There are a lot of reasons we have gotten into this housing mess. Whoever it was who wrote this loan, approved this loan and sold this loan should, in my view, be held responsible for it. But that also includes the person who applied for the loan, signed for the loan and then couldn’t pay the loan.

Jeff Gray told me he feels he was swindled, caught up in a swirl of paper work flying at him at closing. And it is true he is being kicked out while the banks are being bailed out. But there is no fine print about the loan papers I saw. They clearly stated his first mortgage payment would be $2,700 dollars and he knew he couldn’t afford it.


http://ac360.blogs.cnn.com/2009/02/...osure-but-do-you-really-want-to-bail-him-out/


Under Obama's plan just announced yesterday, this guy will likely qualify for a loan modification. Moreover, the mortgage payment will reduce to less than one third of the income, that is, $2000 a year (Yes, that is yearly payment). welcome to socialism.
 
+1

Well put. Such logic almost seems like a 'duh' statement, yet so few want to comprehend.

Quote from poyayan:

You talked about the negative feedback loop.

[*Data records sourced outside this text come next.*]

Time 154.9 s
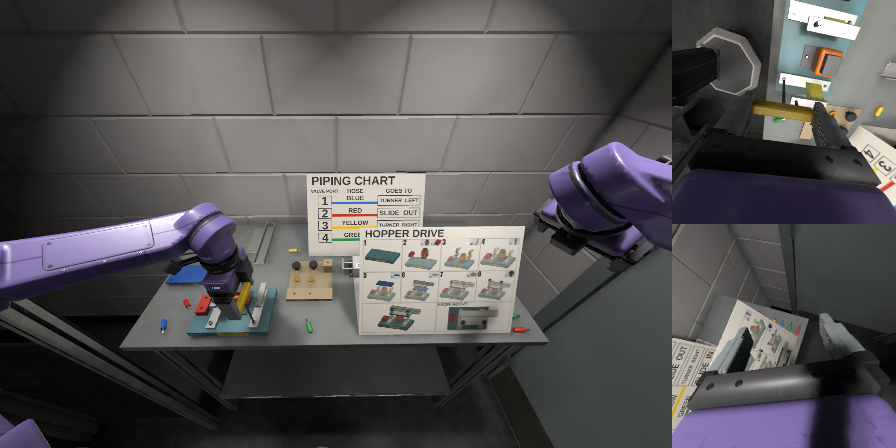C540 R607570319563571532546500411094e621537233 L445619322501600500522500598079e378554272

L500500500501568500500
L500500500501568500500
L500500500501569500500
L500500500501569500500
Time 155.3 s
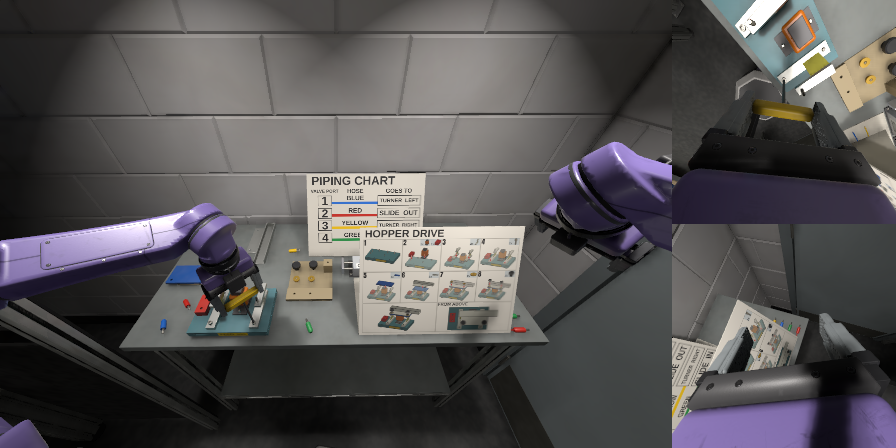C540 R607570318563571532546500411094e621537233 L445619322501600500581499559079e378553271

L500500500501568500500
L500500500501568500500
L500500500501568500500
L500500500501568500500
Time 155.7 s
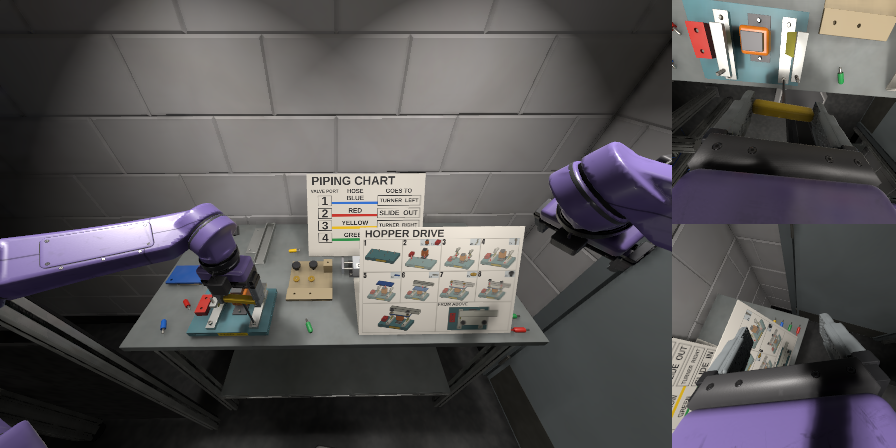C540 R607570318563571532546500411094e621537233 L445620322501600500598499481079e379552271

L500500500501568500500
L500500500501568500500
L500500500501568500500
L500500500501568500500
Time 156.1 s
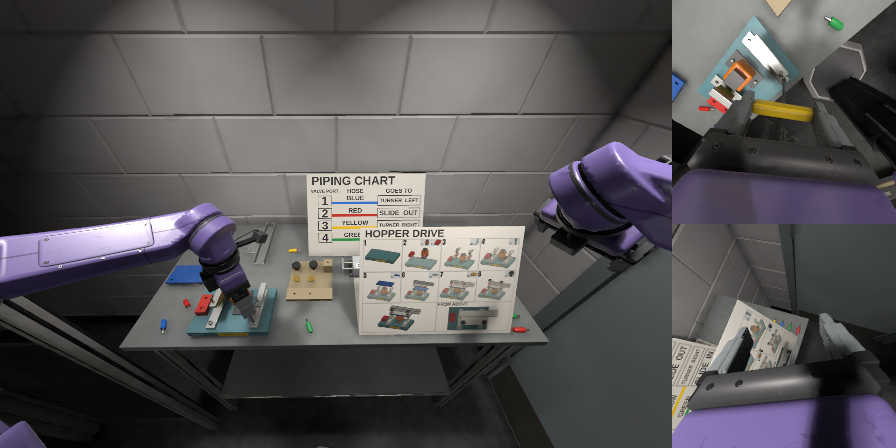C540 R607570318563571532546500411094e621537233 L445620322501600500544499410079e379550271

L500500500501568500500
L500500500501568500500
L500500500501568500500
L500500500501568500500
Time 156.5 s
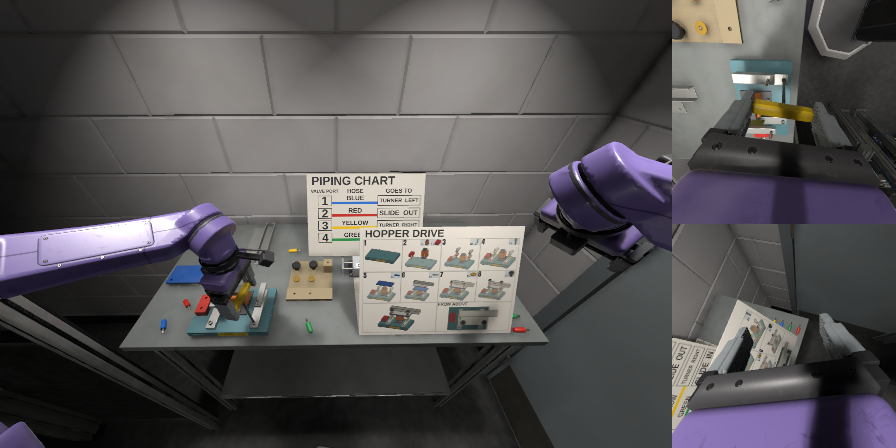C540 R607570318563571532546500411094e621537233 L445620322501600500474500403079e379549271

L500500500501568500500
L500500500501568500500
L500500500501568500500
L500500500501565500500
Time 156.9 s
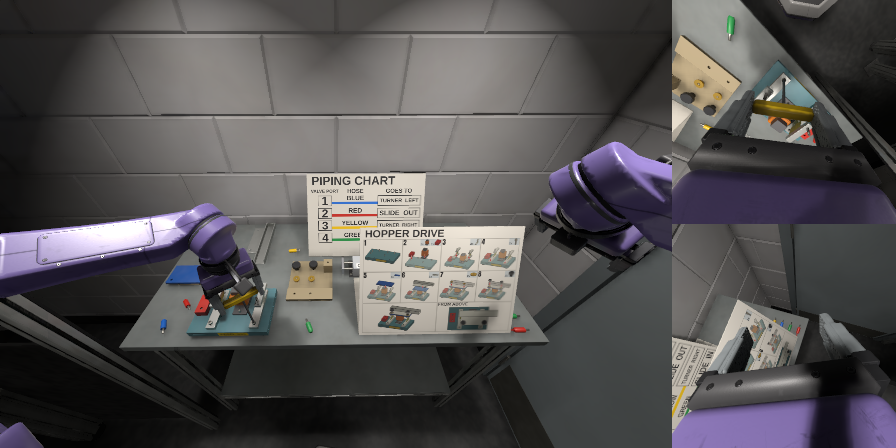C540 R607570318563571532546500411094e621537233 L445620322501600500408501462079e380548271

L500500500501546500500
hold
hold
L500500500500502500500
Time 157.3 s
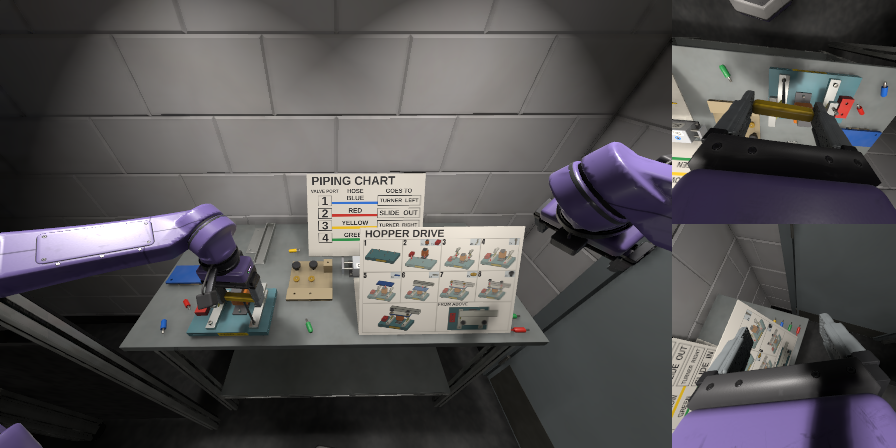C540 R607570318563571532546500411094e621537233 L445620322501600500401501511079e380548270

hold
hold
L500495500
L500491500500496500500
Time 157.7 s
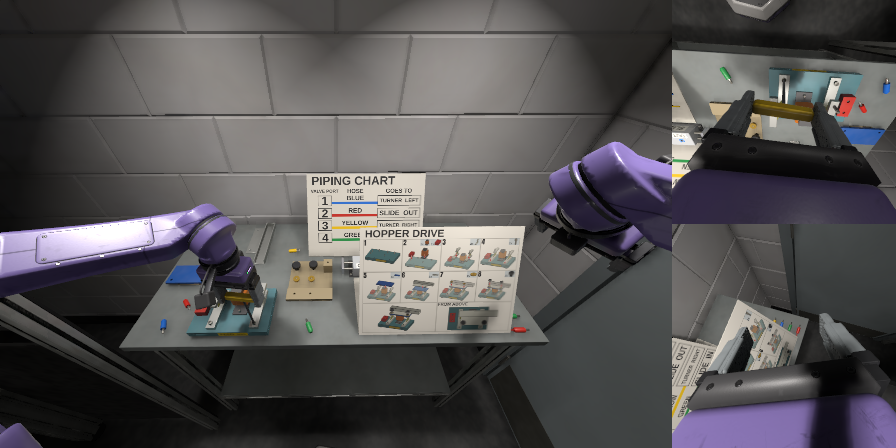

Look at the flip side, the positive feedback loop didn't last forever and certainly, the negative feedback loop won't last forever neither.
 
Sucks to be the losers that already bailed - nothing for them. Maybe we should all stop paying our mortgage and let Uncle Sam bail us all out.
 
Quote from millionaire7:

"The Obama administration is looking at subsidizing the mortgage payments of struggling borrowers before they default, according to sources familiar with the discussions. "

I would say this is unfair to the people who are planned their home purchase in accordance to their affordability.

Not good paying taxpayers money to the people who are reckless and purchased at the abnormal prices without thinking.


:mad:

boo hoo hoo cry me a river. Free money means more bailouts and stimulus. It's economics 101.